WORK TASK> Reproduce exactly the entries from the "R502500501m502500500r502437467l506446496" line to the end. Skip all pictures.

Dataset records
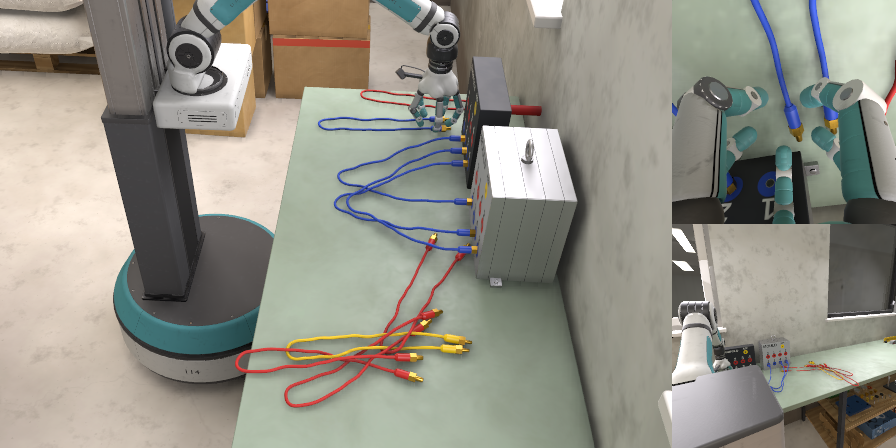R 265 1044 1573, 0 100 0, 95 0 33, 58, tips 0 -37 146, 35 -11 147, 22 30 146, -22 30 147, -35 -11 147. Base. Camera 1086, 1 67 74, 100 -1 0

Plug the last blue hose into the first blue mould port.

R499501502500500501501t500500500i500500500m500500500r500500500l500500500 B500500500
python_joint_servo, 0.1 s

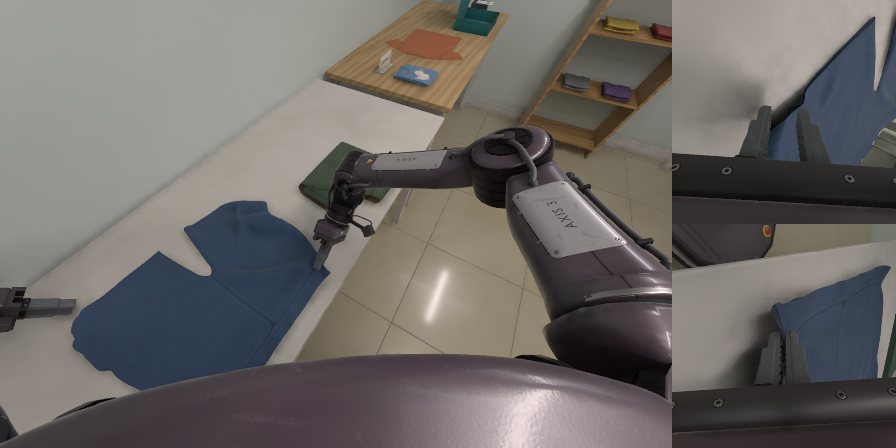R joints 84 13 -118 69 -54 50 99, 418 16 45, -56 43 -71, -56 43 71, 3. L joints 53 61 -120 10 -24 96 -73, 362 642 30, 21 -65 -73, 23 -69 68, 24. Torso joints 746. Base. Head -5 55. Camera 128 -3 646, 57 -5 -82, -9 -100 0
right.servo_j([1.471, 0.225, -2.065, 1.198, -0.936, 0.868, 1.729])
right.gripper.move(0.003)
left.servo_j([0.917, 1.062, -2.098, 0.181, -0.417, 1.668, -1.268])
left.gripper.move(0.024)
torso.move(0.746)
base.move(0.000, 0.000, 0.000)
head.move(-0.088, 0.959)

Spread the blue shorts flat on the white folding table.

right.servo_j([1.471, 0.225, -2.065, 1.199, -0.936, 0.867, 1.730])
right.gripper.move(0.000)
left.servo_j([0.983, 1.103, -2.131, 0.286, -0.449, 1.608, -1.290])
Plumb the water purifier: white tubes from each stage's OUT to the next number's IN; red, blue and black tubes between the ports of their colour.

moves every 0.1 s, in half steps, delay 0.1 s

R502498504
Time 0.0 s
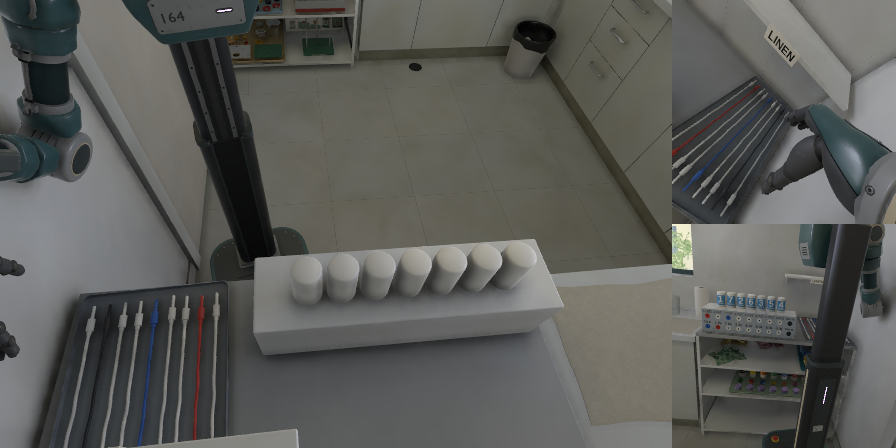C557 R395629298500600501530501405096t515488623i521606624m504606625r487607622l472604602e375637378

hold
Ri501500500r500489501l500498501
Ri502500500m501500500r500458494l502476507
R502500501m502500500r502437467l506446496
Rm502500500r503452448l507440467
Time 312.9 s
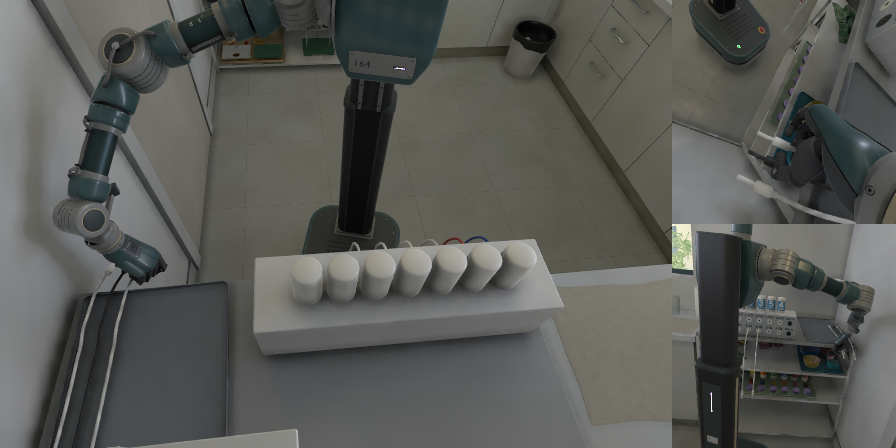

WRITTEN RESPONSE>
R502500501m502500500r502437467l506446496
Rm502500500r503452448l507440467
Time 312.9 s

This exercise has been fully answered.